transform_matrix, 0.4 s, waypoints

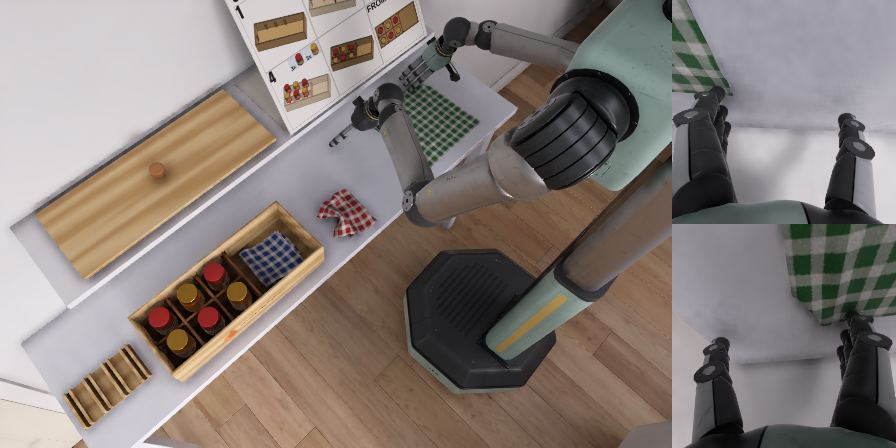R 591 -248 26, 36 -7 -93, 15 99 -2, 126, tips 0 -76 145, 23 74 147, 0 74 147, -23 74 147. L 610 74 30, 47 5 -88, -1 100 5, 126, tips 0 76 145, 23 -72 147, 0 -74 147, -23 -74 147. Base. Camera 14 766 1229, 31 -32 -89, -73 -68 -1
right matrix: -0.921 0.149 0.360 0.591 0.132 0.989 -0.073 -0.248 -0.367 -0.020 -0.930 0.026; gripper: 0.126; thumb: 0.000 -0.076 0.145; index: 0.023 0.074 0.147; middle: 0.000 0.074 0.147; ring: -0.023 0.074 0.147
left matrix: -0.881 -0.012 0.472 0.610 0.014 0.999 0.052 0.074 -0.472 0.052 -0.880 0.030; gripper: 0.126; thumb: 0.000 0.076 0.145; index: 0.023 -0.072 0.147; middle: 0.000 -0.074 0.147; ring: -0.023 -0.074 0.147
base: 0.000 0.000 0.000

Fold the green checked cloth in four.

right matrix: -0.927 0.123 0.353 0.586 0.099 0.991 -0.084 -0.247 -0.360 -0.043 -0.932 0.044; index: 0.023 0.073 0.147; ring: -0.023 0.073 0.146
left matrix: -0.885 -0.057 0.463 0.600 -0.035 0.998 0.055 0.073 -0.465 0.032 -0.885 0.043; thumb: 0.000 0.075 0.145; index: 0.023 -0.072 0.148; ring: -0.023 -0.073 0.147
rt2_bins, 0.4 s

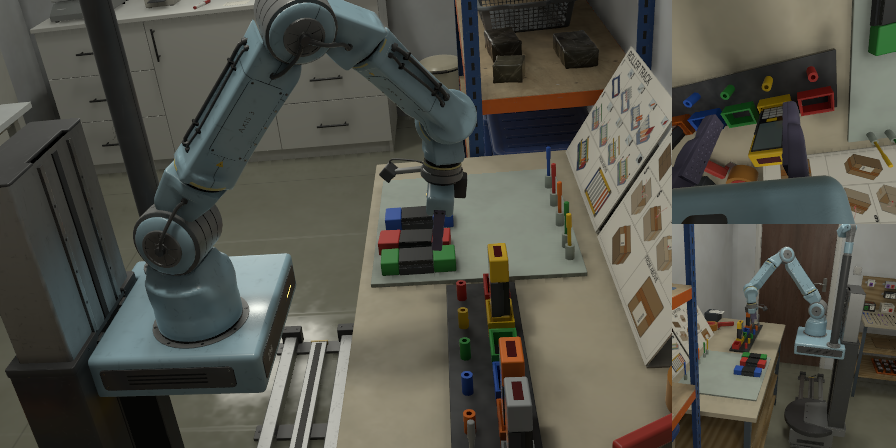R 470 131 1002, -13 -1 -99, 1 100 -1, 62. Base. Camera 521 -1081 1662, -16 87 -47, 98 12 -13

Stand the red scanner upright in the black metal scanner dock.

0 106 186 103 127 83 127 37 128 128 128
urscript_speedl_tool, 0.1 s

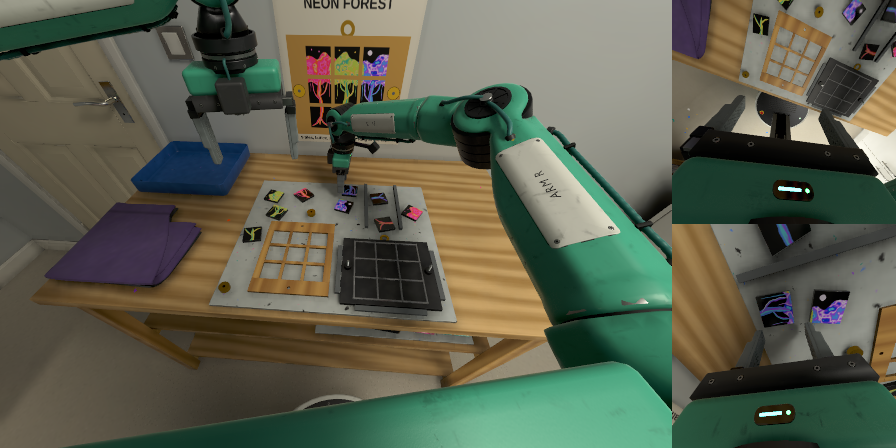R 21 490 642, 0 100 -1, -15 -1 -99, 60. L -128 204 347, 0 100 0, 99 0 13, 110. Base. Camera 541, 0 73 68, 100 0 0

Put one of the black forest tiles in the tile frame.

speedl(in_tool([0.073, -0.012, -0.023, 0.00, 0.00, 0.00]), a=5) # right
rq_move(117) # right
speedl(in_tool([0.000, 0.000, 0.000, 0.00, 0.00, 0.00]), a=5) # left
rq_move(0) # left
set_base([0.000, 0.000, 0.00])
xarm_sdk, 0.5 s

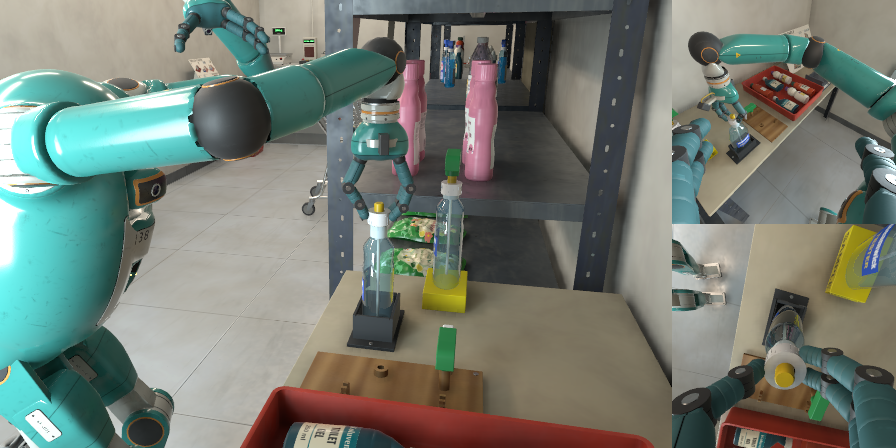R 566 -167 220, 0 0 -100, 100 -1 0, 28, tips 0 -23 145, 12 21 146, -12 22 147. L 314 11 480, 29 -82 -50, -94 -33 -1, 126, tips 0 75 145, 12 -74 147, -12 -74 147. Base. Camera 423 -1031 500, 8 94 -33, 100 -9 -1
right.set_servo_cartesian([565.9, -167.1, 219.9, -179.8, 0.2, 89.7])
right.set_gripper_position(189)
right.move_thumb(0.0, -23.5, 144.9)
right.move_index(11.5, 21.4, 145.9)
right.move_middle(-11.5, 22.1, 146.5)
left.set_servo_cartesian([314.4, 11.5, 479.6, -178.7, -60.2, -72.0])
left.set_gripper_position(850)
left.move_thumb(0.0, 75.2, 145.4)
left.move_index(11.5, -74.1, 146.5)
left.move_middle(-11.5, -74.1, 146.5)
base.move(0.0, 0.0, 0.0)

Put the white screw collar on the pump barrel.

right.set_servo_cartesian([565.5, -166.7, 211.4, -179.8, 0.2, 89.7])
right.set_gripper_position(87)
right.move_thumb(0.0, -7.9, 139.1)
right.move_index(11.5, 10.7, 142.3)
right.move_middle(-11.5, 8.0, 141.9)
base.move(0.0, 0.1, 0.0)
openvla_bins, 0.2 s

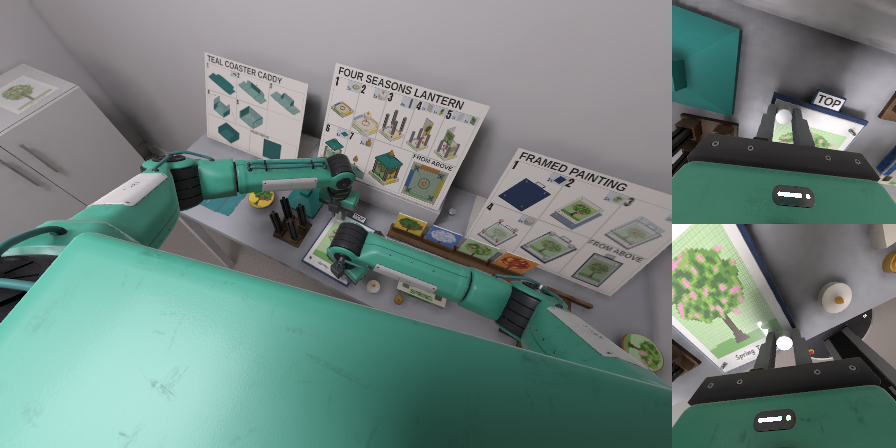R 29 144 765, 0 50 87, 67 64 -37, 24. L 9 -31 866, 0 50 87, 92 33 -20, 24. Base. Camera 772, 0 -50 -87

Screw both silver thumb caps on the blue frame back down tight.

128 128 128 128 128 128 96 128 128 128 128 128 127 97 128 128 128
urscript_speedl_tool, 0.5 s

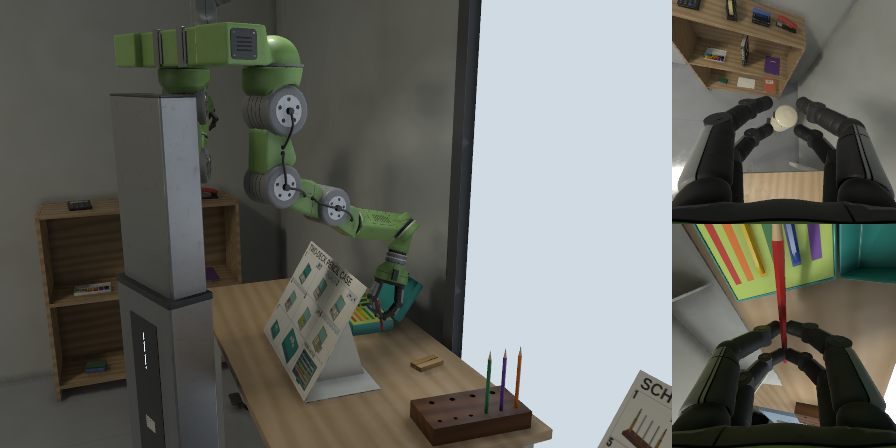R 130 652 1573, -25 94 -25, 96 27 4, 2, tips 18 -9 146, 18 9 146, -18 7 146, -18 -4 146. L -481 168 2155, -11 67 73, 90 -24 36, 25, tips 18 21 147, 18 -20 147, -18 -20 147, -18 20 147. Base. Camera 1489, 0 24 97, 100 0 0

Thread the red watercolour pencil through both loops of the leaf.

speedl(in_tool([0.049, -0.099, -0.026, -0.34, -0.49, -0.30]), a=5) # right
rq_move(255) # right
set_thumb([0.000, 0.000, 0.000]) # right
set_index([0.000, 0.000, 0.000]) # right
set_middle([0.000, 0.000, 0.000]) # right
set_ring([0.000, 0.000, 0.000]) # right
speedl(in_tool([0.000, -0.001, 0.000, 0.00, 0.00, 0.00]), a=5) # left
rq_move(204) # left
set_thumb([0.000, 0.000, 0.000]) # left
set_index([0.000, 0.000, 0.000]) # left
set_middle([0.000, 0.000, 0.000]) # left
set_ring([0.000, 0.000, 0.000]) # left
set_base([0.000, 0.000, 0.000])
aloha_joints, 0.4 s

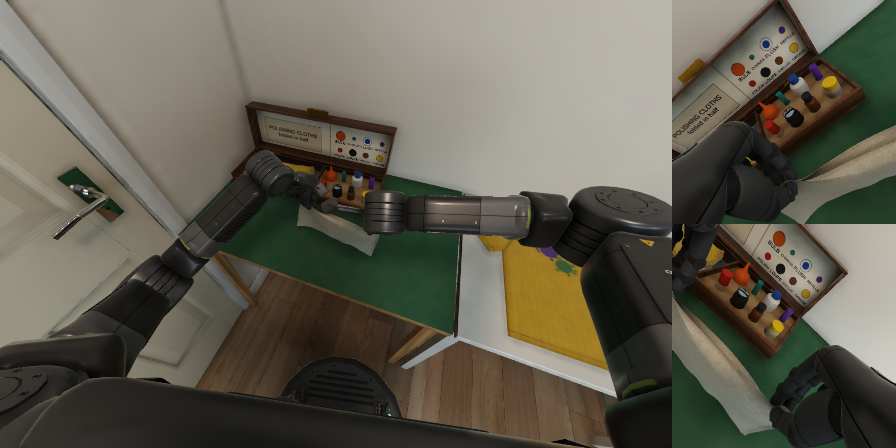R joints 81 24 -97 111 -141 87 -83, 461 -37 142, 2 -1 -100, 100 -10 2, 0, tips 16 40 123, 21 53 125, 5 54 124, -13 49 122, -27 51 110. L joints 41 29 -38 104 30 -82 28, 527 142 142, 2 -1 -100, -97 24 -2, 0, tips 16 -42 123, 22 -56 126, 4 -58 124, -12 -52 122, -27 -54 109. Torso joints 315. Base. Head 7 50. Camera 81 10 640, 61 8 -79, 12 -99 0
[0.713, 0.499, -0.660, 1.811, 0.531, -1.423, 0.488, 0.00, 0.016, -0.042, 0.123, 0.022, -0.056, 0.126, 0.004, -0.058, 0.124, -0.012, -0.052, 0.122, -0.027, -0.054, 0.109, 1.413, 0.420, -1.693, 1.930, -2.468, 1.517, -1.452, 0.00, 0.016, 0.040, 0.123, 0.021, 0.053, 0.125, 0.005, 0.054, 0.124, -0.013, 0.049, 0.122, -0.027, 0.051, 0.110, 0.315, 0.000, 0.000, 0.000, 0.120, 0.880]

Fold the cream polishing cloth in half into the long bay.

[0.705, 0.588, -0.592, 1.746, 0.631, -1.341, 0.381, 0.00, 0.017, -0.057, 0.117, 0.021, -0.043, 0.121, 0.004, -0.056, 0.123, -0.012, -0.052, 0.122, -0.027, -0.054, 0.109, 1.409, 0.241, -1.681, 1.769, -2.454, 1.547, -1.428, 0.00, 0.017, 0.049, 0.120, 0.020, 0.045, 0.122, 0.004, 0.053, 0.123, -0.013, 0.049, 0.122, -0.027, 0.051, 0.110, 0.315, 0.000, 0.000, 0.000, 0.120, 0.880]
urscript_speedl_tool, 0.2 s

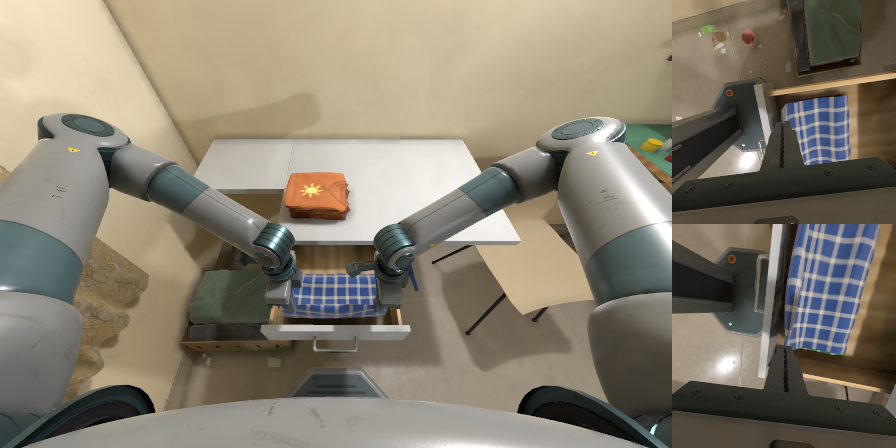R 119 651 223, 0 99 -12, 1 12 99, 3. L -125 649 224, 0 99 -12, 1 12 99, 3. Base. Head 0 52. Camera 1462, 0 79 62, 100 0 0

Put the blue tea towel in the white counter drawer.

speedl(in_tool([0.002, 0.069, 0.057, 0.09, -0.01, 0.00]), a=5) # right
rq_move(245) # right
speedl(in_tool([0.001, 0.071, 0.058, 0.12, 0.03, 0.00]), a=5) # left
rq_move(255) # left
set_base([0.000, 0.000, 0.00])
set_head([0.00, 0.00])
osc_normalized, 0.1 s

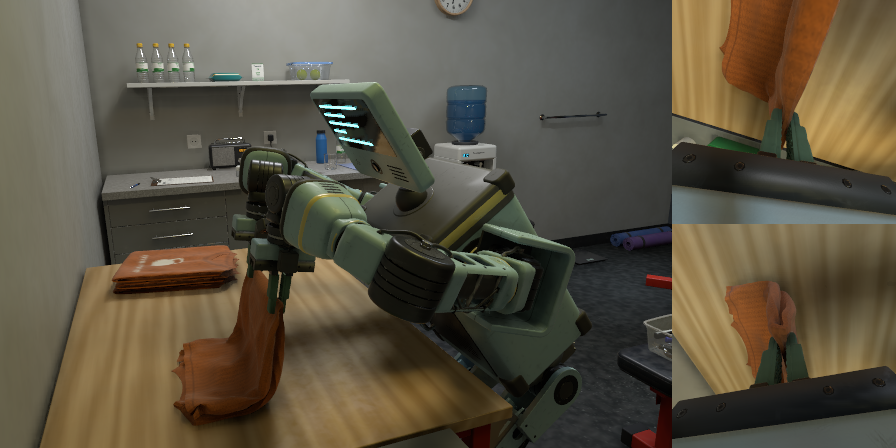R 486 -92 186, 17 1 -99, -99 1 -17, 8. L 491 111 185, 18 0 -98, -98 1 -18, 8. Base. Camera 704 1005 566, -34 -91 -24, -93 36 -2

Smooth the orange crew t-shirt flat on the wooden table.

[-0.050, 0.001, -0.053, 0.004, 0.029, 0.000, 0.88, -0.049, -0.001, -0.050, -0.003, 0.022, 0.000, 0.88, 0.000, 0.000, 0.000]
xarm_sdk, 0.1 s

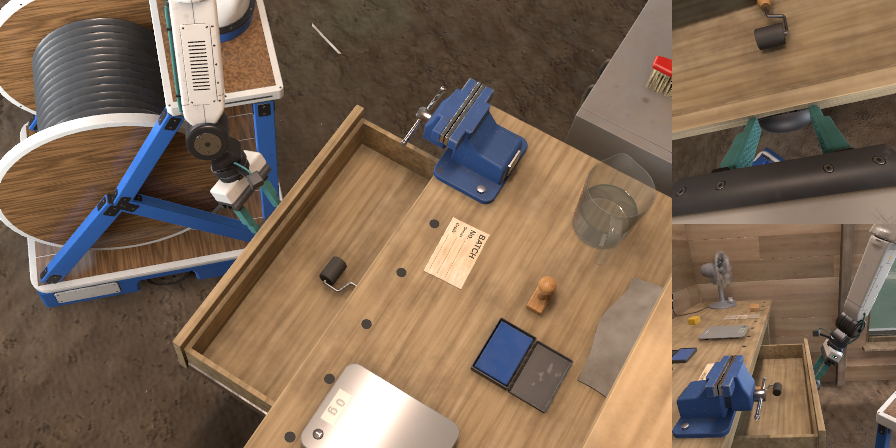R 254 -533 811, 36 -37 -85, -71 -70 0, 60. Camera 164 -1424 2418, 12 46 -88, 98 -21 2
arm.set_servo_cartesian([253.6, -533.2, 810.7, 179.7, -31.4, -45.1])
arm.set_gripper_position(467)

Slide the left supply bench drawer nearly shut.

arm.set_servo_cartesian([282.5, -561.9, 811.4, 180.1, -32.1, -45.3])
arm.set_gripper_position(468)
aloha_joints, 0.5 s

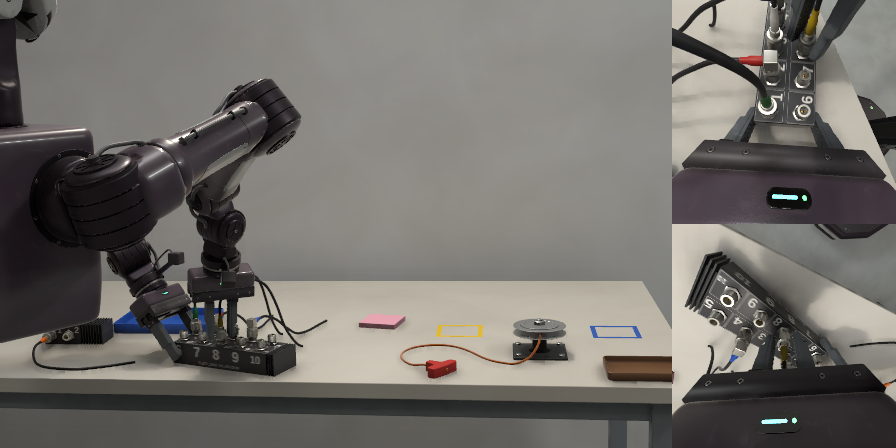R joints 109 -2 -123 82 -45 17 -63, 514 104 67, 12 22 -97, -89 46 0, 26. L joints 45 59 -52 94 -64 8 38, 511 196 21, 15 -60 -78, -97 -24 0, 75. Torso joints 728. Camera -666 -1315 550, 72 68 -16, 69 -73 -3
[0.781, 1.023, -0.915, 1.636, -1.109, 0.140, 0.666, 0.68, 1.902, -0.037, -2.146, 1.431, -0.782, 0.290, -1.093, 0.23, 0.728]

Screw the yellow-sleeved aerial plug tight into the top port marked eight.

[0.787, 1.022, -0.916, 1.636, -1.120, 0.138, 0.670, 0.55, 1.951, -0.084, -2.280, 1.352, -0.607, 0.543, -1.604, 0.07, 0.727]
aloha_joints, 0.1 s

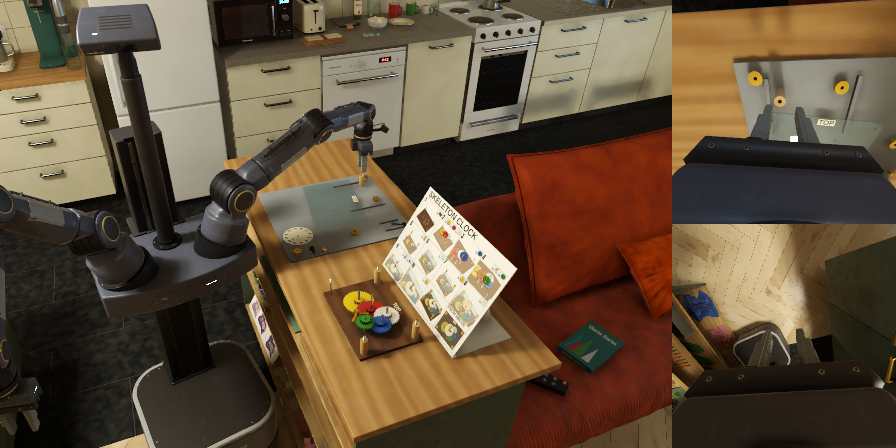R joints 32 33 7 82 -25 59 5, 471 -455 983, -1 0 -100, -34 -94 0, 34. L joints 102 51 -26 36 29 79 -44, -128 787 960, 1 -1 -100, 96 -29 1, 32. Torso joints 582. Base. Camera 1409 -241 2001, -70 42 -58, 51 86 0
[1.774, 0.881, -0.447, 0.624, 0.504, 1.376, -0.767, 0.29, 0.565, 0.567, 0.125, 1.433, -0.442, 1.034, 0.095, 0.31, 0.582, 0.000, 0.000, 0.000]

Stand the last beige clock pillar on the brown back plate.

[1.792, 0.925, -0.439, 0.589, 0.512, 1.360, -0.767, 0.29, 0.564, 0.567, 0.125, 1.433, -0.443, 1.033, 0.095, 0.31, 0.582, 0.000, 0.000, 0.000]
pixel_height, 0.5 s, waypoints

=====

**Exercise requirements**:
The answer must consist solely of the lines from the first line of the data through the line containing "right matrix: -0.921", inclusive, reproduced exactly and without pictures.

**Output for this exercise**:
transform_matrix, 0.4 s, waypoints

R 591 -248 26, 36 -7 -93, 15 99 -2, 126, tips 0 -76 145, 23 74 147, 0 74 147, -23 74 147. L 610 74 30, 47 5 -88, -1 100 5, 126, tips 0 76 145, 23 -72 147, 0 -74 147, -23 -74 147. Base. Camera 14 766 1229, 31 -32 -89, -73 -68 -1
right matrix: -0.921 0.149 0.360 0.591 0.132 0.989 -0.073 -0.248 -0.367 -0.020 -0.930 0.026; gripper: 0.126; thumb: 0.000 -0.076 0.145; index: 0.023 0.074 0.147; middle: 0.000 0.074 0.147; ring: -0.023 0.074 0.147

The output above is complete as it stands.